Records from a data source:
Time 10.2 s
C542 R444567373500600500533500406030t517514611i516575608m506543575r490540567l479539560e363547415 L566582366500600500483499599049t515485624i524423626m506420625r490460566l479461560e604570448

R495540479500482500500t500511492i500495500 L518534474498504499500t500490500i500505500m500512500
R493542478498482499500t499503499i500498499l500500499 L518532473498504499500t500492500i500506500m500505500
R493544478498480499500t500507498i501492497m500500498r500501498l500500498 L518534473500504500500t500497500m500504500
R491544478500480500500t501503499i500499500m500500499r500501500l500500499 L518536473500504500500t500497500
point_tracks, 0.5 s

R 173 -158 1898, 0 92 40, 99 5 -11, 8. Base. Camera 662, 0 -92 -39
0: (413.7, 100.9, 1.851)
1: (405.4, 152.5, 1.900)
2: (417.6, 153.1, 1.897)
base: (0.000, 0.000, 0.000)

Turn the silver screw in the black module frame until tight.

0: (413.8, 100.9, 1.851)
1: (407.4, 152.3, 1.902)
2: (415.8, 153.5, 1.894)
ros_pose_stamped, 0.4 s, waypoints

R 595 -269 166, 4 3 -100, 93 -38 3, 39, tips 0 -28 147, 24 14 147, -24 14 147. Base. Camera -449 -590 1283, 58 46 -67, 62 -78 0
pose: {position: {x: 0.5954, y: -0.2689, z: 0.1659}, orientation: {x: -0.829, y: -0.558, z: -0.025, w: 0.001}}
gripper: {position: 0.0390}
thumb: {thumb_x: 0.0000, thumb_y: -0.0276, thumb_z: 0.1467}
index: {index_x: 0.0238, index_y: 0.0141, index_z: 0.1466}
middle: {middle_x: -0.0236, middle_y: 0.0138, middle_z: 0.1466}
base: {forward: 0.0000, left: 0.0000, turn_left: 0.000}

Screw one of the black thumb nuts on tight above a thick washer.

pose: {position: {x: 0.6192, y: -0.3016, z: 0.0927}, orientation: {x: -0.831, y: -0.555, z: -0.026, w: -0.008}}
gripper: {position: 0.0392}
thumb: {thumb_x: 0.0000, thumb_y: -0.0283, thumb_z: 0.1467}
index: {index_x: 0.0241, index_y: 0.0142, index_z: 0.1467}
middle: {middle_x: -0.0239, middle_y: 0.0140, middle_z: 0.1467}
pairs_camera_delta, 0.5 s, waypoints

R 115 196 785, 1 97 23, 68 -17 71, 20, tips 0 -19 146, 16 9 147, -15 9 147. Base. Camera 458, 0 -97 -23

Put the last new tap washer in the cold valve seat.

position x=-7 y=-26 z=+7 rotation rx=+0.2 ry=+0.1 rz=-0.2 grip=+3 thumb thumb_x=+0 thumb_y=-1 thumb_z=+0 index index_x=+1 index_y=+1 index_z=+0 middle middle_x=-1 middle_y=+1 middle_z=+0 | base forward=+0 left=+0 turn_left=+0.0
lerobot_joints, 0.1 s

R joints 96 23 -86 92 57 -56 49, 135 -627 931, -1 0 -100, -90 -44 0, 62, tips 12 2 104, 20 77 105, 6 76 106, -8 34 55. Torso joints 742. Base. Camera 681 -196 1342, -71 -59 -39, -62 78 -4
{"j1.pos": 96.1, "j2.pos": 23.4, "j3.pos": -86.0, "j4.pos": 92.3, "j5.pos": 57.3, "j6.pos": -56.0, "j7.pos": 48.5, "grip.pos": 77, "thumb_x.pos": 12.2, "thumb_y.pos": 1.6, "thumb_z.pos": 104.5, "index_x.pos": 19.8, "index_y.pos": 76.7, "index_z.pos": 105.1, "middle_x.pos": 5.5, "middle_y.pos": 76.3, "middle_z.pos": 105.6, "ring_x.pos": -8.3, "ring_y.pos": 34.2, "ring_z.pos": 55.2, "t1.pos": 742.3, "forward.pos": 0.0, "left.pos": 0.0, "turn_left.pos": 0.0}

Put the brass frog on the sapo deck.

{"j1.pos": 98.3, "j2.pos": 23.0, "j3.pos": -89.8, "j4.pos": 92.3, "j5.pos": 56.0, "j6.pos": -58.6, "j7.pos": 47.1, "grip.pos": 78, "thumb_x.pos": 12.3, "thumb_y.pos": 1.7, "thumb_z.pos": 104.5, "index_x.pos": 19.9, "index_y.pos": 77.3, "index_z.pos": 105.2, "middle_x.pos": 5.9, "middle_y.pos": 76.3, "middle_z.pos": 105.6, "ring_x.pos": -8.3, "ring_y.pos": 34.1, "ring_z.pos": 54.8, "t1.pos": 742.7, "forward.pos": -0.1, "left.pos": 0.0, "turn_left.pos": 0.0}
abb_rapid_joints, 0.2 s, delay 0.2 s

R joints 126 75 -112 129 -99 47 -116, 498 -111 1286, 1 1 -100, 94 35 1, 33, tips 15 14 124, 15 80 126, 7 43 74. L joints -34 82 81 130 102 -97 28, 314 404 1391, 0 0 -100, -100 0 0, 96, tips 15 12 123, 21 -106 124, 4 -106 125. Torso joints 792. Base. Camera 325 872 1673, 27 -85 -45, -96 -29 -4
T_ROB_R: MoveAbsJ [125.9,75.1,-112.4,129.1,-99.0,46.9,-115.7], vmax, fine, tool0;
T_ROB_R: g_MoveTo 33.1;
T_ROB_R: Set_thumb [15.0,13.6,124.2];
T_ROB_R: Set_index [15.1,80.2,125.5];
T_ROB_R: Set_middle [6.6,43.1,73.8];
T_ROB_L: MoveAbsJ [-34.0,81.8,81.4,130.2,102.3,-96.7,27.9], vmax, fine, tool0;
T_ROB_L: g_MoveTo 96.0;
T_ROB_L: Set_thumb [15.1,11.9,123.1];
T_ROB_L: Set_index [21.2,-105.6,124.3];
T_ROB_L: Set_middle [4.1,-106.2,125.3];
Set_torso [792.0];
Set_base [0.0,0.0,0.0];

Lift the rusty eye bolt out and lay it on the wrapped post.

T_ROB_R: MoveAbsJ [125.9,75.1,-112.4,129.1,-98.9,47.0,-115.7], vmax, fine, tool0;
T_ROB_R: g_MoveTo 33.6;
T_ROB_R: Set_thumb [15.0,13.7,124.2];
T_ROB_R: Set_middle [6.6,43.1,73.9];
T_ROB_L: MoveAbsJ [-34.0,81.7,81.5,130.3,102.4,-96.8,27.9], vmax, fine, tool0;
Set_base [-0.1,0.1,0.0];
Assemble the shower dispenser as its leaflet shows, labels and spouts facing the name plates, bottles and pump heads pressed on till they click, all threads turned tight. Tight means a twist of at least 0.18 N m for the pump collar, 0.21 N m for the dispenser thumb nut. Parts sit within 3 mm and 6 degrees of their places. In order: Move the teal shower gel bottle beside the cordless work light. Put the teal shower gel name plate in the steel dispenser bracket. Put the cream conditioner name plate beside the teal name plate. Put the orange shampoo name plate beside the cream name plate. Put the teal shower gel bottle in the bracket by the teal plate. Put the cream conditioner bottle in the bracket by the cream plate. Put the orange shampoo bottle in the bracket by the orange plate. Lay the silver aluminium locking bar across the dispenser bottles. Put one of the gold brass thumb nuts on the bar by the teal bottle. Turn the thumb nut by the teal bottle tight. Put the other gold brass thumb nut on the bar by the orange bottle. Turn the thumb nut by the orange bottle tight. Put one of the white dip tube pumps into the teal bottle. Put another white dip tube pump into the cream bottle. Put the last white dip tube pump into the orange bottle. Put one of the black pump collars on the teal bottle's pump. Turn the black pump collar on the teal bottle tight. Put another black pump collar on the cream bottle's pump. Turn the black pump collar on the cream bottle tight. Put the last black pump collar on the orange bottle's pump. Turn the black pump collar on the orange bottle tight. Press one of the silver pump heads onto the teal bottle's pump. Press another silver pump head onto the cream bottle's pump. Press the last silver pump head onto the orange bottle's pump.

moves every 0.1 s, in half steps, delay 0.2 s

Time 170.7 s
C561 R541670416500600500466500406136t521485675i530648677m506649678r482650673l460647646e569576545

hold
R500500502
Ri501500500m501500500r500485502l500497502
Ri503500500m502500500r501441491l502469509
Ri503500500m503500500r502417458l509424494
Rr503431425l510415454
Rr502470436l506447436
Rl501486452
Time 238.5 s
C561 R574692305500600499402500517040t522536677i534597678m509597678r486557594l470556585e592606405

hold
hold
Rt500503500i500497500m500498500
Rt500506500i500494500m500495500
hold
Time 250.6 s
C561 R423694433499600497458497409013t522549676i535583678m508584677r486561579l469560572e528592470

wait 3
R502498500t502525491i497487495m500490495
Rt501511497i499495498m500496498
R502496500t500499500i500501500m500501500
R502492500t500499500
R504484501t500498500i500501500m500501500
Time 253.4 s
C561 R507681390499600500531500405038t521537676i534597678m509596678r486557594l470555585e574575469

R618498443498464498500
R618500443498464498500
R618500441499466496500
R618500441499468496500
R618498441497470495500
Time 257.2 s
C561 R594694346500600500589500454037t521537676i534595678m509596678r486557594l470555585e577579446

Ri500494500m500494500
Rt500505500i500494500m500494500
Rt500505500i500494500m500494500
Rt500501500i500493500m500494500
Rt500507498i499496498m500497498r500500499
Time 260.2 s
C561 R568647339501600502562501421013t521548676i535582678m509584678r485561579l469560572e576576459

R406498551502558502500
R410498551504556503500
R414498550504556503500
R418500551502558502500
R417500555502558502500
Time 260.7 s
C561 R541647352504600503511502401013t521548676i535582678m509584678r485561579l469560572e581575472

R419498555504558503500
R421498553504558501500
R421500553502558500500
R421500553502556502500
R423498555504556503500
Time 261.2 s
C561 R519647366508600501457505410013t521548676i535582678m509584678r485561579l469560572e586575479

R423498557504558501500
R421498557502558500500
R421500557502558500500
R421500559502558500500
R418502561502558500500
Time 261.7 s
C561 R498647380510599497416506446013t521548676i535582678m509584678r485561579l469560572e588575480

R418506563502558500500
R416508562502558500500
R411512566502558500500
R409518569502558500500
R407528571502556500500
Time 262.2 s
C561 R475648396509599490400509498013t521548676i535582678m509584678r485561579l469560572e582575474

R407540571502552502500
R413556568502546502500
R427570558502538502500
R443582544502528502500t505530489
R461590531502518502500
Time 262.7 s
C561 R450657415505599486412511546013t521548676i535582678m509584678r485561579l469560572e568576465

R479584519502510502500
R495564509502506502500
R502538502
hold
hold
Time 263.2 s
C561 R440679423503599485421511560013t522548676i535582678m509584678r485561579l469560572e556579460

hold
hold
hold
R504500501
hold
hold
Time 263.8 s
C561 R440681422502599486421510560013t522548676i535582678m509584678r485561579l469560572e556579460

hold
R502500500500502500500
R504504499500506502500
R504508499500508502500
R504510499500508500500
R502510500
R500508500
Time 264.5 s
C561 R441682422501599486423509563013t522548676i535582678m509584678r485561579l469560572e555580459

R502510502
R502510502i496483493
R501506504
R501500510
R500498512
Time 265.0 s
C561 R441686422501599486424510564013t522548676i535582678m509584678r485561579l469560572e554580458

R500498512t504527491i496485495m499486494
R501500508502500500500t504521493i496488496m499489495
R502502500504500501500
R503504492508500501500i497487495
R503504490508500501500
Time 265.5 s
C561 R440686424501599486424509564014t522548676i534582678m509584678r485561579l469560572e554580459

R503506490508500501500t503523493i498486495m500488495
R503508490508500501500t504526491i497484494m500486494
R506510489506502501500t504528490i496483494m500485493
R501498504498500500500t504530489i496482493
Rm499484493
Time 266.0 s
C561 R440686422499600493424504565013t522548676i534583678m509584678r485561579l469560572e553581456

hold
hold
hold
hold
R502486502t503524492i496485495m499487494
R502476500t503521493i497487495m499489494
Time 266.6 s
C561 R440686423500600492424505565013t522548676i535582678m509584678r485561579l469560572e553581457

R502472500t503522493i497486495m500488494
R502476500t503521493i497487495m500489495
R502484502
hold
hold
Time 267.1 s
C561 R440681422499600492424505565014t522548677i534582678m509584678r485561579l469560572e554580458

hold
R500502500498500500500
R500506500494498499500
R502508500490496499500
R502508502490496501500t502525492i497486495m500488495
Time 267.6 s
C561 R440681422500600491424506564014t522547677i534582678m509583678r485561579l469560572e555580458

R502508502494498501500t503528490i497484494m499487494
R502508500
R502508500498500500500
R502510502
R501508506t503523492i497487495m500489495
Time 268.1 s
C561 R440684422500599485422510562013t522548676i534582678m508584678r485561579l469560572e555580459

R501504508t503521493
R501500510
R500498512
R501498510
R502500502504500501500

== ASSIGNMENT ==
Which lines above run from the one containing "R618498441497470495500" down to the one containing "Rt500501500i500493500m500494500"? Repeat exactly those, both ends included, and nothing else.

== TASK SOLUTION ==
R618498441497470495500
Time 257.2 s
C561 R594694346500600500589500454037t521537676i534595678m509596678r486557594l470555585e577579446

Ri500494500m500494500
Rt500505500i500494500m500494500
Rt500505500i500494500m500494500
Rt500501500i500493500m500494500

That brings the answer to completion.